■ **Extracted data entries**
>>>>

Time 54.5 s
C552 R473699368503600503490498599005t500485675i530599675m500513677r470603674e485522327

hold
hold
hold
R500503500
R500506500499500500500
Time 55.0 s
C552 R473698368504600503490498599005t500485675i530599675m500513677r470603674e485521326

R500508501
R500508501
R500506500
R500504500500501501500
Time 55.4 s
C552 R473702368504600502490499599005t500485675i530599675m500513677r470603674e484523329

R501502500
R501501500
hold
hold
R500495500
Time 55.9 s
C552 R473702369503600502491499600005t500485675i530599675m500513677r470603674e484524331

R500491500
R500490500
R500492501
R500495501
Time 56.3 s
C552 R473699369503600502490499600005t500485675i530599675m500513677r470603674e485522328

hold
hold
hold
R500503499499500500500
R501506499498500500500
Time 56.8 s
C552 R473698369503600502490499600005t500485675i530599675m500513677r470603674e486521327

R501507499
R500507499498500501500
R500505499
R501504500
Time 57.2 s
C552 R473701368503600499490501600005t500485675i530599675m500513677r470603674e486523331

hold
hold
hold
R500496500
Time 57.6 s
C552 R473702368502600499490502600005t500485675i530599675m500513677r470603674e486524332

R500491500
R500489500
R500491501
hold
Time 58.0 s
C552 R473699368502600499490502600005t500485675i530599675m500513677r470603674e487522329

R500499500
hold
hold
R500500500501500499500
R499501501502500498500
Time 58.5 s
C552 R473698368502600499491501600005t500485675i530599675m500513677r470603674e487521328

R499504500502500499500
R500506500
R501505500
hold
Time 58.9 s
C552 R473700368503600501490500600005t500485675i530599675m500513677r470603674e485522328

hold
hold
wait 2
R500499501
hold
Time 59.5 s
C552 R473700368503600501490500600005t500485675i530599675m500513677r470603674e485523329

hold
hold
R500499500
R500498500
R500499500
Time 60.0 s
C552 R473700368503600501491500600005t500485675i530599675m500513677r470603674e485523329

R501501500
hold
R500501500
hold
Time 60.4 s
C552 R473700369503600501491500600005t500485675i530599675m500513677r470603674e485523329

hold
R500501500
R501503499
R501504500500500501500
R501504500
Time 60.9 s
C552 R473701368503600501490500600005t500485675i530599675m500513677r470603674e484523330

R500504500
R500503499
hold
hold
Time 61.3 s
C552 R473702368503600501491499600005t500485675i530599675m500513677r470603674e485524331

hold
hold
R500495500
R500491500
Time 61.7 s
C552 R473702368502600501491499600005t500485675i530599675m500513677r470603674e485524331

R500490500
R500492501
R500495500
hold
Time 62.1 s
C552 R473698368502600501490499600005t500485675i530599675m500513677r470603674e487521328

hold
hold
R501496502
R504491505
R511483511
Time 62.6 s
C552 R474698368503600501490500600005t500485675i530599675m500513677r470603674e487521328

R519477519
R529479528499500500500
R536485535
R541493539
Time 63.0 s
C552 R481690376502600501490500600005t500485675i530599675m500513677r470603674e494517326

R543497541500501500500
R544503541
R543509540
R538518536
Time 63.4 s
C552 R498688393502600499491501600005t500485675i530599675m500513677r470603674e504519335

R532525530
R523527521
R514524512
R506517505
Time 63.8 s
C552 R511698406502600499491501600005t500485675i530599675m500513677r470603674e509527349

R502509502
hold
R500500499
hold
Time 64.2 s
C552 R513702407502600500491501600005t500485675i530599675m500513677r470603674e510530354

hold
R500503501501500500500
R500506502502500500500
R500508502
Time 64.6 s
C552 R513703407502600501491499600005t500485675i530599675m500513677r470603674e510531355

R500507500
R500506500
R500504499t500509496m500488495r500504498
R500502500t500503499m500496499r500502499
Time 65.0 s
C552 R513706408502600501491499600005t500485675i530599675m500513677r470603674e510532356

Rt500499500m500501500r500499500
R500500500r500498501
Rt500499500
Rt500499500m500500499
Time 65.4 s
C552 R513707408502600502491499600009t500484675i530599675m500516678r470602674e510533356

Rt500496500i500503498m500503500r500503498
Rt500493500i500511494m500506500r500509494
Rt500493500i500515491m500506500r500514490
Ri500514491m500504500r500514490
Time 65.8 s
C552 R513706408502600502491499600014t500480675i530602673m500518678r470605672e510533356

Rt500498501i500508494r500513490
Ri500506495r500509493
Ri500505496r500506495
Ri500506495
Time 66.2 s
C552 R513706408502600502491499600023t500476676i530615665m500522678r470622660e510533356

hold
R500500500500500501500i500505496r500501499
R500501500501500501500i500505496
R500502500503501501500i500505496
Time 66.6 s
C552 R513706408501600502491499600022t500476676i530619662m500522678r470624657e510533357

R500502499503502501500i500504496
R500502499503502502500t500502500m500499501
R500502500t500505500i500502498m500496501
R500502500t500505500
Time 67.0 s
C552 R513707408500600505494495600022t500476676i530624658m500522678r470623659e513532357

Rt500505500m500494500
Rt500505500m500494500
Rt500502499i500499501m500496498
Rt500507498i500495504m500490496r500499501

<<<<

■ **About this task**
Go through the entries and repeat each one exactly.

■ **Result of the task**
Time 54.5 s
C552 R473699368503600503490498599005t500485675i530599675m500513677r470603674e485522327

hold
hold
hold
R500503500
R500506500499500500500
Time 55.0 s
C552 R473698368504600503490498599005t500485675i530599675m500513677r470603674e485521326

R500508501
R500508501
R500506500
R500504500500501501500
Time 55.4 s
C552 R473702368504600502490499599005t500485675i530599675m500513677r470603674e484523329

R501502500
R501501500
hold
hold
R500495500
Time 55.9 s
C552 R473702369503600502491499600005t500485675i530599675m500513677r470603674e484524331

R500491500
R500490500
R500492501
R500495501
Time 56.3 s
C552 R473699369503600502490499600005t500485675i530599675m500513677r470603674e485522328

hold
hold
hold
R500503499499500500500
R501506499498500500500
Time 56.8 s
C552 R473698369503600502490499600005t500485675i530599675m500513677r470603674e486521327

R501507499
R500507499498500501500
R500505499
R501504500
Time 57.2 s
C552 R473701368503600499490501600005t500485675i530599675m500513677r470603674e486523331

hold
hold
hold
R500496500
Time 57.6 s
C552 R473702368502600499490502600005t500485675i530599675m500513677r470603674e486524332

R500491500
R500489500
R500491501
hold
Time 58.0 s
C552 R473699368502600499490502600005t500485675i530599675m500513677r470603674e487522329

R500499500
hold
hold
R500500500501500499500
R499501501502500498500
Time 58.5 s
C552 R473698368502600499491501600005t500485675i530599675m500513677r470603674e487521328

R499504500502500499500
R500506500
R501505500
hold
Time 58.9 s
C552 R473700368503600501490500600005t500485675i530599675m500513677r470603674e485522328

hold
hold
wait 2
R500499501
hold
Time 59.5 s
C552 R473700368503600501490500600005t500485675i530599675m500513677r470603674e485523329

hold
hold
R500499500
R500498500
R500499500
Time 60.0 s
C552 R473700368503600501491500600005t500485675i530599675m500513677r470603674e485523329

R501501500
hold
R500501500
hold
Time 60.4 s
C552 R473700369503600501491500600005t500485675i530599675m500513677r470603674e485523329

hold
R500501500
R501503499
R501504500500500501500
R501504500
Time 60.9 s
C552 R473701368503600501490500600005t500485675i530599675m500513677r470603674e484523330

R500504500
R500503499
hold
hold
Time 61.3 s
C552 R473702368503600501491499600005t500485675i530599675m500513677r470603674e485524331

hold
hold
R500495500
R500491500
Time 61.7 s
C552 R473702368502600501491499600005t500485675i530599675m500513677r470603674e485524331

R500490500
R500492501
R500495500
hold
Time 62.1 s
C552 R473698368502600501490499600005t500485675i530599675m500513677r470603674e487521328

hold
hold
R501496502
R504491505
R511483511
Time 62.6 s
C552 R474698368503600501490500600005t500485675i530599675m500513677r470603674e487521328

R519477519
R529479528499500500500
R536485535
R541493539
Time 63.0 s
C552 R481690376502600501490500600005t500485675i530599675m500513677r470603674e494517326

R543497541500501500500
R544503541
R543509540
R538518536
Time 63.4 s
C552 R498688393502600499491501600005t500485675i530599675m500513677r470603674e504519335

R532525530
R523527521
R514524512
R506517505
Time 63.8 s
C552 R511698406502600499491501600005t500485675i530599675m500513677r470603674e509527349

R502509502
hold
R500500499
hold
Time 64.2 s
C552 R513702407502600500491501600005t500485675i530599675m500513677r470603674e510530354

hold
R500503501501500500500
R500506502502500500500
R500508502
Time 64.6 s
C552 R513703407502600501491499600005t500485675i530599675m500513677r470603674e510531355

R500507500
R500506500
R500504499t500509496m500488495r500504498
R500502500t500503499m500496499r500502499
Time 65.0 s
C552 R513706408502600501491499600005t500485675i530599675m500513677r470603674e510532356

Rt500499500m500501500r500499500
R500500500r500498501
Rt500499500
Rt500499500m500500499
Time 65.4 s
C552 R513707408502600502491499600009t500484675i530599675m500516678r470602674e510533356

Rt500496500i500503498m500503500r500503498
Rt500493500i500511494m500506500r500509494
Rt500493500i500515491m500506500r500514490
Ri500514491m500504500r500514490
Time 65.8 s
C552 R513706408502600502491499600014t500480675i530602673m500518678r470605672e510533356

Rt500498501i500508494r500513490
Ri500506495r500509493
Ri500505496r500506495
Ri500506495
Time 66.2 s
C552 R513706408502600502491499600023t500476676i530615665m500522678r470622660e510533356

hold
R500500500500500501500i500505496r500501499
R500501500501500501500i500505496
R500502500503501501500i500505496
Time 66.6 s
C552 R513706408501600502491499600022t500476676i530619662m500522678r470624657e510533357

R500502499503502501500i500504496
R500502499503502502500t500502500m500499501
R500502500t500505500i500502498m500496501
R500502500t500505500
Time 67.0 s
C552 R513707408500600505494495600022t500476676i530624658m500522678r470623659e513532357

Rt500505500m500494500
Rt500505500m500494500
Rt500502499i500499501m500496498
Rt500507498i500495504m500490496r500499501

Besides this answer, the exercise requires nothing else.